A indústria de materiais de construção projeta um crescimento moderado de 1,9% em 2026, em um cenário marcado por incertezas econômicas e desafios no acesso ao crédito. A estimativa da Associação Brasileira da Indústria de Materiais de Construção (Abramat) se apoia, principalmente, na expectativa de melhora ao longo do segundo semestre e na continuidade de programas habitacionais.
Segundo o presidente-executivo da entidade, Paulo Engler, mesmo diante de um início de ano mais complexo, a perspectiva é de avanço gradual. “Acreditamos que o segundo semestre vai ser bom, então mantemos a projeção de crescimento de 1,9% para 2026”.
Na avaliação de Engler, os fatores que sustentam essa expectativa está o desempenho de iniciativas como o “Minha Casa, Minha Vida” e o Reforma Casa Brasil. “Há uma perspectiva de um milhão de moradias em 2026, o que, se acontecer, será ótimo para a indústria”.

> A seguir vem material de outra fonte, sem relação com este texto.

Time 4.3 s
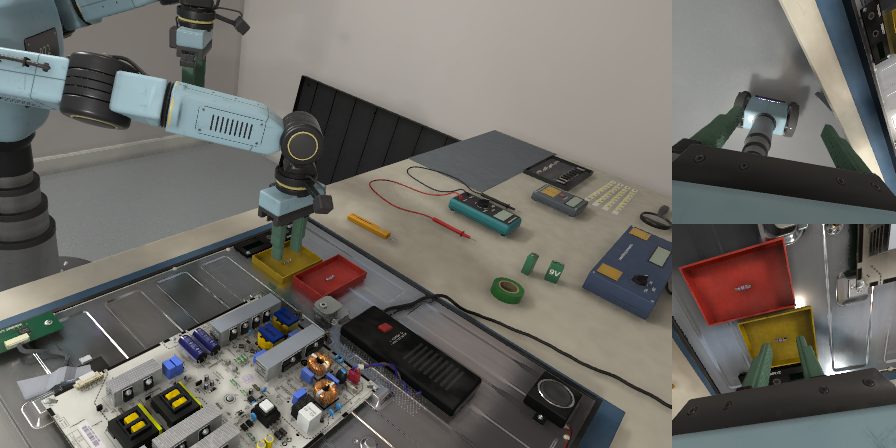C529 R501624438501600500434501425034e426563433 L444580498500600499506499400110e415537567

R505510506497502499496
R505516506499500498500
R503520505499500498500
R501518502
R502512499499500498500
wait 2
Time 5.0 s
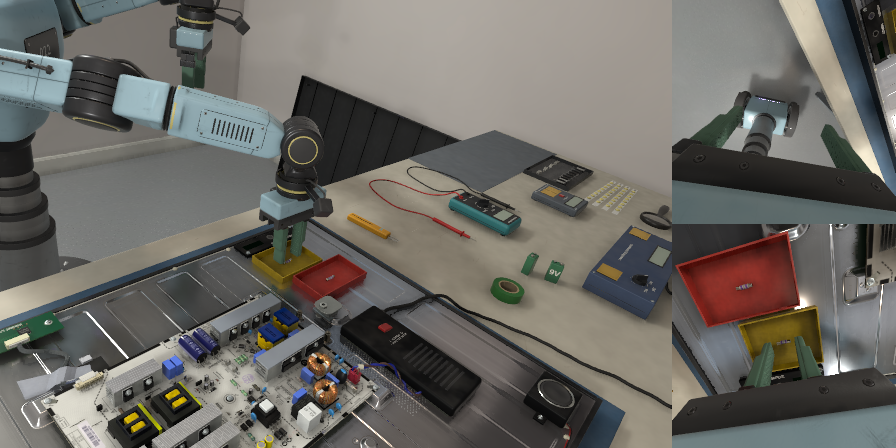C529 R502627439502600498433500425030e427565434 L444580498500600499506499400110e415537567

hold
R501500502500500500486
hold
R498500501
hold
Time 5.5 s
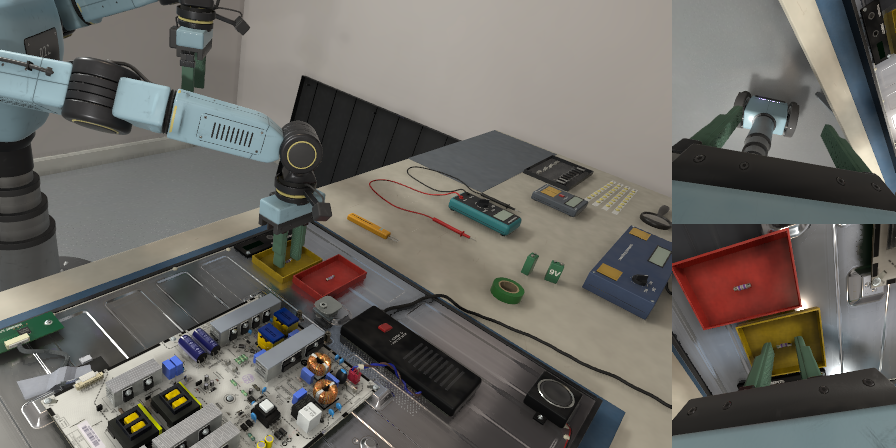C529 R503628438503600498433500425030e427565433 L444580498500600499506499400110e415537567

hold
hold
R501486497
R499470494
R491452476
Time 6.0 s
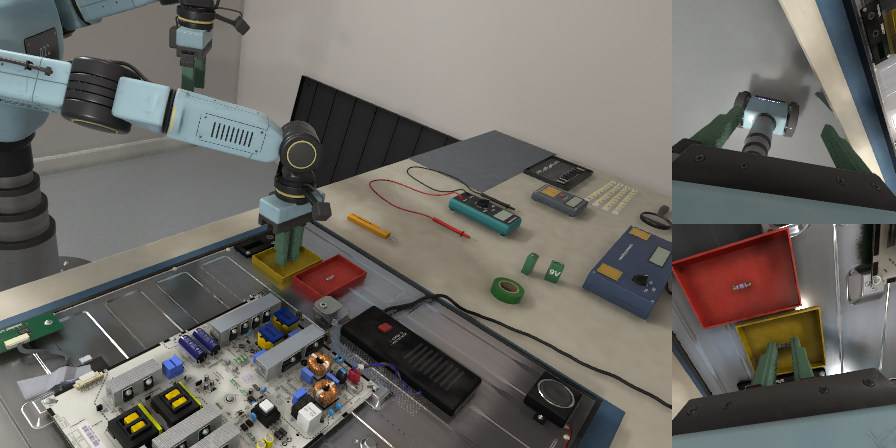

“Sobre o Reforma Casa Brasil, é um programa bem elaborado, mas a limitação de acesso ao crédito pela população de baixa renda tem restringido a liberação de recursos. Caso isso seja superado, o setor será afetado positivamente”, acrescenta.
Apesar dessas apostas, o cenário segue desafiador. Segundo Engler, a taxa de juros elevada e o alto nível de endividamento das famílias continuam sendo obstáculos importantes. “A taxa continua muito alta, em 14,75%, o que dificulta o acesso ao crédito. Além disso, cerca de 80% das famílias com renda até R$ 3.300 estão endividadas, o que limita o consumo”.
O presidente da Abramat lembra ainda que o ambiente internacional também adiciona pressão. “Esse conflito no Oriente Médio tem impactado os custos de insumos. Os preços, principalmente de combustível, têm afetado fortemente o valor final dos materiais de construção. Já houve repasses, e essa situação ainda é imprevisível”, afirma.
Dentro desse contexto, a trajetória dos juros será determinante. “Se houver uma queda mais acelerada, teremos melhores condições de financiamento. Caso contrário, a tendência é de manutenção do cenário atual, o que pode afetar a nossa projeção”, afirma Engler.
Crescimento em março
Após esse pano de fundo, os dados mais recentes da Abramat indicam um início de recuperação. Em março, a indústria voltou a crescer após nove meses de retração na comparação anual. O faturamento avançou 3,1% em relação a fevereiro, com ajuste sazonal, e 1,6% frente ao mesmo mês de 2025. Apesar do avanço pontual, os indicadores acumulados ainda mostram fragilidade: queda de 4% no ano e de 3,3% em 12 meses.
Mesmo assim, o dirigente evita tratar o resultado como uma mudança consolidada de tendência. “Janeiro, fevereiro e março vieram com um resultado interessante. Imaginávamos que, mantendo essa constância, conseguiríamos ter uma mudança de cenário. Porém, a guerra no Oriente Médio mudou muita coisa”.
O desempenho do mês foi puxado pelos materiais básicos, que cresceram mais que os de acabamento, comportamento que reflete a realidade das famílias. “A venda de material básico mantém uma constância, porque envolve obras essenciais. Já o acabamento depende mais de financiamento, e as famílias estão muito endividadas e com juros altos”, conclui Engler.